Sainthood for Popes John Paul II and John XXIII; throngs await Mass at Vatican
POSTED: Saturday, April 26, 2014 - 9:45pm
UPDATED: Tuesday, July 8, 2014 - 8:24am
VATICAN CITY — (CNN) -- The faithful and the curious packed the streets of Rome around the Vatican before dawn Sunday, filling them wall to wall for blocks in hopes of catching a glimpse of church history in the making.
The Vatican expected 1 million people to gather in St. Peter's Square and along roads leading to St. Peter's Basilica for the Mass of canonization of John Paul II and John XXIII.
The Vatican's official website said civil security forces are prepared and the subway system will run nonstop this weekend to accommodate the influx of pilgrims for the three-hour Mass expected to start at 3:30 a.m.

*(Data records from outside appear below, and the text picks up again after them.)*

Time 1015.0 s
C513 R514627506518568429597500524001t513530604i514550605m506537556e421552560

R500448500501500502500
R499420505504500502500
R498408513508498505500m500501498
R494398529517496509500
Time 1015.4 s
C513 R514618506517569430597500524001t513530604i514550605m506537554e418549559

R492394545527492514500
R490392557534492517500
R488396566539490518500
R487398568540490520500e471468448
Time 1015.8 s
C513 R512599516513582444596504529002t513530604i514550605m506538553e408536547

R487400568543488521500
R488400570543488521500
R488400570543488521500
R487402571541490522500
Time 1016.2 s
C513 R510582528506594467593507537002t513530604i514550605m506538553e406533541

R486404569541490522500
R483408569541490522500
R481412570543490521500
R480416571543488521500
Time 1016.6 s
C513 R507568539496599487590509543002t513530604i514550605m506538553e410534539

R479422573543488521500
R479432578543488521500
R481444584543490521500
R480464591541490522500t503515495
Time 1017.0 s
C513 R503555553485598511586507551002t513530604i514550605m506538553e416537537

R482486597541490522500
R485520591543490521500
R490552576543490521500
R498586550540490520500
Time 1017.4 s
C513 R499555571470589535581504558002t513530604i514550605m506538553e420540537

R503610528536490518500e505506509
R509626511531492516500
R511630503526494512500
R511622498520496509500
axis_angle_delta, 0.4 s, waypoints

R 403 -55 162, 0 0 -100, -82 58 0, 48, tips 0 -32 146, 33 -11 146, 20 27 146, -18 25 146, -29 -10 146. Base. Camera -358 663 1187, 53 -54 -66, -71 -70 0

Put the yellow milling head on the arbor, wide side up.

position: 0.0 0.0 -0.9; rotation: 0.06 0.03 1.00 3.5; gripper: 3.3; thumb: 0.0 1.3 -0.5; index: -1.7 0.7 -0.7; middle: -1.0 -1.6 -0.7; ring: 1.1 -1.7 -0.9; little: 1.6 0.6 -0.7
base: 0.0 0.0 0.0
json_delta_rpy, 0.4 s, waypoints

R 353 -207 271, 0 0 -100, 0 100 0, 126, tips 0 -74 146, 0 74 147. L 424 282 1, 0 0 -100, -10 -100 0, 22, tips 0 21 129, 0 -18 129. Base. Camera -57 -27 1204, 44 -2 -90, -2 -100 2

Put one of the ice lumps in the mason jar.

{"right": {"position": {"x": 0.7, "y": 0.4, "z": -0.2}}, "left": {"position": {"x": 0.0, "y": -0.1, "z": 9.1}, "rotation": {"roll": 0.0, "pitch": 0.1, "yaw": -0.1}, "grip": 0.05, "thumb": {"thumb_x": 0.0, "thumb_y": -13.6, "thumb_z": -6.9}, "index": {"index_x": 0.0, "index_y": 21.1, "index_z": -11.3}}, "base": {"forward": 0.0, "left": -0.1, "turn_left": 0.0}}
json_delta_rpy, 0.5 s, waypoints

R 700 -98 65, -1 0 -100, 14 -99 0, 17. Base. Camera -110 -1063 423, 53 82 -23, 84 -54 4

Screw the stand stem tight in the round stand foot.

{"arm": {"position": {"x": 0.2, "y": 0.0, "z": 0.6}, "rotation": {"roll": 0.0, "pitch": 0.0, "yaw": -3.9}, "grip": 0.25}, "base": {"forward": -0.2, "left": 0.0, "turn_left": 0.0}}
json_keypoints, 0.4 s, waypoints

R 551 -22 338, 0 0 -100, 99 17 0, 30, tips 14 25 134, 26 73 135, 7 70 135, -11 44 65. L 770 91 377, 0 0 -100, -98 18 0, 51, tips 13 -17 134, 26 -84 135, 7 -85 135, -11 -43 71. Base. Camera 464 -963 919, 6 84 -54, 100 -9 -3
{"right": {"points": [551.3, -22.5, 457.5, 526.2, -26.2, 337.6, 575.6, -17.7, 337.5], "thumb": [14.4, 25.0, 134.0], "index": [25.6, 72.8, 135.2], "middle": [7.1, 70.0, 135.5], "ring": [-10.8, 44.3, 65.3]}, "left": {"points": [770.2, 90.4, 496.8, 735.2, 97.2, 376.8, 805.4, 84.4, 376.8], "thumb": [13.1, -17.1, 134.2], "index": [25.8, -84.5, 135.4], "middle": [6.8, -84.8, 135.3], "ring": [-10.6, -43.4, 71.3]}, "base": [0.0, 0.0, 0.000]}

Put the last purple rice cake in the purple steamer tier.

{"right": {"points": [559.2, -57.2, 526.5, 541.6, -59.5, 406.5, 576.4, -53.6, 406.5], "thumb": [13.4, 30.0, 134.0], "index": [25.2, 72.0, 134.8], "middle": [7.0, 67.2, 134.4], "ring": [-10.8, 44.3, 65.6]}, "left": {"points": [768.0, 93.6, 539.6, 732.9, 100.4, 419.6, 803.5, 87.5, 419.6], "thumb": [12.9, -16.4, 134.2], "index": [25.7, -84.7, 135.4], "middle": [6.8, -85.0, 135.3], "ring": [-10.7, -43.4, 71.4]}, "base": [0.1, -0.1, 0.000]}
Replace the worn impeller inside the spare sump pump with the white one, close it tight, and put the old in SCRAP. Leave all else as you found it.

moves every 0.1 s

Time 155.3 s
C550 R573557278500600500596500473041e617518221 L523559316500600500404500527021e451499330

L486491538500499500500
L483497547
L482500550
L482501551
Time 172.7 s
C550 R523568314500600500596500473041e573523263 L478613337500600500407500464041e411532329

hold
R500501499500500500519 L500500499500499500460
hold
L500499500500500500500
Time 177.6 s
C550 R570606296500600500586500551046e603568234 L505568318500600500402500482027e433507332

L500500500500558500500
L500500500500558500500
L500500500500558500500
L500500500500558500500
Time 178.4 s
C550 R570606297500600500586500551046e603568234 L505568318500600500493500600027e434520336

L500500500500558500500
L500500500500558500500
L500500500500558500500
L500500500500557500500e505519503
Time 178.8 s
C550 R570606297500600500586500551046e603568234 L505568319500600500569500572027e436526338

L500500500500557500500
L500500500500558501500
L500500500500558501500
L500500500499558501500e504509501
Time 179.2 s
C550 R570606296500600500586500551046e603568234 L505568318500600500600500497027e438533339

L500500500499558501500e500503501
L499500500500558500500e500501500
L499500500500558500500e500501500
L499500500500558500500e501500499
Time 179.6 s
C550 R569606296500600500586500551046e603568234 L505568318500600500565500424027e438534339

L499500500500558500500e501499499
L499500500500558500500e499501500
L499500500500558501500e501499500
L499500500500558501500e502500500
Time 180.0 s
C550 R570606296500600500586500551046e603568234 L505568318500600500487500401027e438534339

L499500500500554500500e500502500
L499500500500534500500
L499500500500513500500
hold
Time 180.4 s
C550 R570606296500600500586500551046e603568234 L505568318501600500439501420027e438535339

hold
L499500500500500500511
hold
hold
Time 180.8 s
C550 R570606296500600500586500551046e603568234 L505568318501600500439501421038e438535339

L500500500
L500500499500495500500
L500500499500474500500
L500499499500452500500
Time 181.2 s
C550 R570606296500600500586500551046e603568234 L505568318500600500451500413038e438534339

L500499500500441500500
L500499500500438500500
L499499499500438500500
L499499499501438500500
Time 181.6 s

ET Sunday.
Two living popes will be present -- a rare occurrence. Pope Emeritus Benedict XVI, who resigned from the papacy a year ago, was invited by Pope Francis but will not be at the altar.
Vatican spokesman Father Federico Lombardi said as many as 150 cardinals and 1,000 bishops would attend the canonization ceremony, as well as 24 heads of state, Vatican Radio reported.
John XXIII (1881-1963) -- known as Angelo Giuseppe Roncalli before he became Pope -- was one of 13 children born into a family of Italian peasants, farmers from a tiny village in the country's north, before being sent away to study for the priesthood at age 11.
John Paul II (1920-2005), born Karol Jozef Wojtyla, was brought up in a grimy industrial town in Poland and raised by his soldier father after his mother died when he was just 8-years-old. He spent his formative years living under first Nazis, then Communists.
His beatification is the quickest in modern times, made possible because Benedict -- who succeeded John Paul in 2005 -- waived the normal five-year waiting period after death to get someone's beatification rolling.